There seemed nothing else to do but lie down and drift back to sleep.
That morning, in Amos Last’s shack, I had a wonderful dream. I was in a reed-boat paddling up a river. Giant cows grazed on either side and corn as tall as people waved gently in the breeze. The sleek was curled up on my lap, purring like a cat.
/> The river was slow and wide. I rounded a corner and came across a town built into a steep hillside. Hundreds of steps led to the houses, and bright gardens grew on the roofs of all the buildings. There were trees everywhere, and baskets full of flowering plants hung from their branches. Beyond the houses I could see terraces, where rows of peas were climbing over frames made of birch sticks. The scent of their purple flowers filled the air. Birds sang in the trees and I could hear the sound of a waterfall cascading somewhere in the distance. I saw the stranger sitting on the riverbank, and he waved and called people to the water’s edge to greet me. They knew my name and said they had been expecting me.
‘This will be my new home. I will work here,’ I said. ‘I will look after your cattle.’
‘Of course,’ the people replied. ‘But first, tell us your story.’ They sat down on the riverbank and waited for me to speak.
I would like to have heard what I said in the dream, but at that moment I was woken up by Amos Last’s wife.

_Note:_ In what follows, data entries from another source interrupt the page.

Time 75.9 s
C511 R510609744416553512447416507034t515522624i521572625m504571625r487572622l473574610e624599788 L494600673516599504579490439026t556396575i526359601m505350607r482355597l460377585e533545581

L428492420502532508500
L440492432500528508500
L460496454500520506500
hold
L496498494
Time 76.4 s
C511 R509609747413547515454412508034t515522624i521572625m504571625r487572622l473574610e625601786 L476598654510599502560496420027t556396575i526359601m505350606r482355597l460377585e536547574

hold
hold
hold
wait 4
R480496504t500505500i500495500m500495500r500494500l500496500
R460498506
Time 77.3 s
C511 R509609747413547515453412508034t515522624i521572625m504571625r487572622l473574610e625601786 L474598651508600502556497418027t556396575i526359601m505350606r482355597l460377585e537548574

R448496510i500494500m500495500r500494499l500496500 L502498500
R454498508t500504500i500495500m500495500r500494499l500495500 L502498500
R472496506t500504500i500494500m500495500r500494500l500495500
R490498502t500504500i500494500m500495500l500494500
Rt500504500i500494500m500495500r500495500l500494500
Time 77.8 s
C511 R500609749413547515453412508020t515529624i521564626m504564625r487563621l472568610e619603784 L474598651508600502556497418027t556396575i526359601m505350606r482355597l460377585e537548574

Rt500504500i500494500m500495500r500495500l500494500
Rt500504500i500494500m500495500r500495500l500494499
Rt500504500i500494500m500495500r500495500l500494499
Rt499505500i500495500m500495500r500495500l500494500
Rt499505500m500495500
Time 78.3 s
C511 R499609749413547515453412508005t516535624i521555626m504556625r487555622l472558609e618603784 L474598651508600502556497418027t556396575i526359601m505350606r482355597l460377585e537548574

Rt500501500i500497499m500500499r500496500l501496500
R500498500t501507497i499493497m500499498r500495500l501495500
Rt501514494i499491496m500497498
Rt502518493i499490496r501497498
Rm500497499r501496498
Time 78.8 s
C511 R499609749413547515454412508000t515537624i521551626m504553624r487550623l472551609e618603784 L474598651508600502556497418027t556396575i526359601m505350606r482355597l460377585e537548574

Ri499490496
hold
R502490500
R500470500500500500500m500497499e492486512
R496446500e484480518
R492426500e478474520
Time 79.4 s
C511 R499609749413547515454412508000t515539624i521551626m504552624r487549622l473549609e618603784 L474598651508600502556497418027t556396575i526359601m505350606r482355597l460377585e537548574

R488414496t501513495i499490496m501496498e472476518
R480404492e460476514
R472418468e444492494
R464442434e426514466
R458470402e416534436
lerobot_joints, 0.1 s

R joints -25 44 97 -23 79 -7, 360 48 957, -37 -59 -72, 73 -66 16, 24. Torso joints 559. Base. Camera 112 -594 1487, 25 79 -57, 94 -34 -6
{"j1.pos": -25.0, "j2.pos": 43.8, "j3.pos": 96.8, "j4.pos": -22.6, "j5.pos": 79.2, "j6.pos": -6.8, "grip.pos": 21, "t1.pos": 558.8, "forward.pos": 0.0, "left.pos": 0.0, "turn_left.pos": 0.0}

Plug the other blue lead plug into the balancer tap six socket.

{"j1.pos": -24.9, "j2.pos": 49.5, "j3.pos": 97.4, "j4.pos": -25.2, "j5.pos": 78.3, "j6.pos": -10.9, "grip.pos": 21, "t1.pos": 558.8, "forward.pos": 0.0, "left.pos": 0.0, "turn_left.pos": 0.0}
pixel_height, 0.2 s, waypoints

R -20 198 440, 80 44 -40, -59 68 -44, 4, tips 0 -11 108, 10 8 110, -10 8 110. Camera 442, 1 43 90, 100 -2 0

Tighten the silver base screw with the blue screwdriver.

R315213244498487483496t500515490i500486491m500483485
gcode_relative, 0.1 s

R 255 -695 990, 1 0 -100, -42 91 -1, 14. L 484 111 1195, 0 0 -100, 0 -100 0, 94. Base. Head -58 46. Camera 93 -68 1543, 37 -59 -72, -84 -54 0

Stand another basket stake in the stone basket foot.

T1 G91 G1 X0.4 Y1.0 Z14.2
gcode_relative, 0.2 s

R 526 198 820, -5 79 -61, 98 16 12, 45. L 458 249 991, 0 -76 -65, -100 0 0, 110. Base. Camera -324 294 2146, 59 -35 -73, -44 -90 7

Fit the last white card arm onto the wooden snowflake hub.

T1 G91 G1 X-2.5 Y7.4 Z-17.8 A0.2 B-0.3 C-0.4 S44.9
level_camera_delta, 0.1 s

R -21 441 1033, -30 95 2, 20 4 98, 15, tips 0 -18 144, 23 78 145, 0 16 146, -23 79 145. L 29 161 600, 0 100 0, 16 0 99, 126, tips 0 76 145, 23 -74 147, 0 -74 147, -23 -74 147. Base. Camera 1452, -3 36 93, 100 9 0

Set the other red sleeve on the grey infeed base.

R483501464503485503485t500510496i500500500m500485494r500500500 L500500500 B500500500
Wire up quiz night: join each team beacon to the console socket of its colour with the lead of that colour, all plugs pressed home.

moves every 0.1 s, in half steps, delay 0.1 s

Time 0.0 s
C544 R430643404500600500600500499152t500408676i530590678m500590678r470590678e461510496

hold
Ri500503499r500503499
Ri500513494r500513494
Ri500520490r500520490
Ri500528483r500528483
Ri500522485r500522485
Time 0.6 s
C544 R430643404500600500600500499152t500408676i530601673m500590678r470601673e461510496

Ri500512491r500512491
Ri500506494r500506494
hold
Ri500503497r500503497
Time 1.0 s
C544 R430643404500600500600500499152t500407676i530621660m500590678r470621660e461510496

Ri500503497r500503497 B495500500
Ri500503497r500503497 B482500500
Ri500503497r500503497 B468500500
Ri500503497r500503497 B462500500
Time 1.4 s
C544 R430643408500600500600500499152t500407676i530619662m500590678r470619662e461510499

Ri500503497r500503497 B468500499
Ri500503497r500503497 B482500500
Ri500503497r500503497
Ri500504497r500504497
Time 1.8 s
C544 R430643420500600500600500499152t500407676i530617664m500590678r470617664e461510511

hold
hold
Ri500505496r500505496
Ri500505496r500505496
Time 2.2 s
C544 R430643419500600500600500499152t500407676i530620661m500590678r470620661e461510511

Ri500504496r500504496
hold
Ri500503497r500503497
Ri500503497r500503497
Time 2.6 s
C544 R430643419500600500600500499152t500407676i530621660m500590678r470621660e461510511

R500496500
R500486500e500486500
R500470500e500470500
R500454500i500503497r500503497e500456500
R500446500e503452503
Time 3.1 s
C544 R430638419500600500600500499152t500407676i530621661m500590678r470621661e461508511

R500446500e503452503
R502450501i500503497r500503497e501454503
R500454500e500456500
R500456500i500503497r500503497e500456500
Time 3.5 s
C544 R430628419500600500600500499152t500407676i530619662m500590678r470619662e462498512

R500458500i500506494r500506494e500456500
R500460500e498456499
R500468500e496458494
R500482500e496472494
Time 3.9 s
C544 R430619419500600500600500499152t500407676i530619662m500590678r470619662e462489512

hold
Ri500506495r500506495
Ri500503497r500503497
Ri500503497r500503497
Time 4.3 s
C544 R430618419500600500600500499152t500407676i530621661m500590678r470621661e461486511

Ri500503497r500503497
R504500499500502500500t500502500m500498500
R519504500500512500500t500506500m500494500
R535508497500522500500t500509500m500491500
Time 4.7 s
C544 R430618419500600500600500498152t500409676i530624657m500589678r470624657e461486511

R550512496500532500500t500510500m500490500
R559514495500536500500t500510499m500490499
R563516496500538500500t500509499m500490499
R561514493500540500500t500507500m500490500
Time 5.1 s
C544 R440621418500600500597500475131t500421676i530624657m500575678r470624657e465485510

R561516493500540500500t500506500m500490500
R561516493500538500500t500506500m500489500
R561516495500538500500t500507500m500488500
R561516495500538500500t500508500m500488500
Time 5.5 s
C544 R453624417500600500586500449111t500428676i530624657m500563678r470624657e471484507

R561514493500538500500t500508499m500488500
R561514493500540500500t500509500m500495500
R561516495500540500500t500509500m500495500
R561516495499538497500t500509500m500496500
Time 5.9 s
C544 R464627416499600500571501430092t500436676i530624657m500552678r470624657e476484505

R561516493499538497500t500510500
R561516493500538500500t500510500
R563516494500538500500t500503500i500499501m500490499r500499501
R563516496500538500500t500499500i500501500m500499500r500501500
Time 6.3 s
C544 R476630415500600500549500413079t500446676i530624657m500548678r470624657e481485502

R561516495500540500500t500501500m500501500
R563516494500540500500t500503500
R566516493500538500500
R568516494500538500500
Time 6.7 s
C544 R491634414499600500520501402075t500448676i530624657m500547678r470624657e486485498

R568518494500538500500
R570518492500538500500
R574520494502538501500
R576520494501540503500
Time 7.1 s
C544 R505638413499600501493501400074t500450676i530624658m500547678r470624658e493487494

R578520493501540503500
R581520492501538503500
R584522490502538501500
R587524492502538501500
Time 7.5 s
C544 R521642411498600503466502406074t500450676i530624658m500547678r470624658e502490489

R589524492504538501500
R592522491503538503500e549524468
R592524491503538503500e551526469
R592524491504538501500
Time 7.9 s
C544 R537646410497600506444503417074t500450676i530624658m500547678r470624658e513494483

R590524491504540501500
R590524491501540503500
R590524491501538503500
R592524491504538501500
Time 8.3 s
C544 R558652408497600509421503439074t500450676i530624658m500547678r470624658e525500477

‘Out!’ she cried. ‘I said one night. You’re not staying here till the end of the mists. They could last for weeks.’
‘Don’t send her away, Ma,’ I heard Bryn’s voice say.
Some of the younger children whimpered, perhaps in their sleep.
I felt for my bag, and Amos Last guided me to the door.
‘I’m sorry,’ he said, once we were outside. He put something in my bag and tied a rope around my wrist. ‘Come.’
I felt a little tug and began walking behind him. I couldn’t see him but I knew he was just ahead. We went uphill. With each step the pain shot up my leg. After we had walked some distance I heard sobbing.
‘What’s that? Who’s crying?’ I asked.
‘The mist,’ he replied.
The sobbing grew louder. It was all around us. Amos had to shout over the noise. ‘Take no notice. It always does this.’
‘Why is it crying?’ I called out to him.
‘Who knows?’ he yelled in reply. ‘Sometimes it sobs, sometimes it laughs, but whatever mood it’s in, it will chill you to the bone. Put your hands over your ears.’
We went over the hill and down the other side. Soon we were climbing again. Amos walked in silence. The sobbing quietened, then it stopped and I could just hear his footsteps. The mist muffled all sounds and I couldn’t see a thing. It was the sort of mist in which you could disappear and cease to exist. I suddenly needed to hear the sound of my own voice.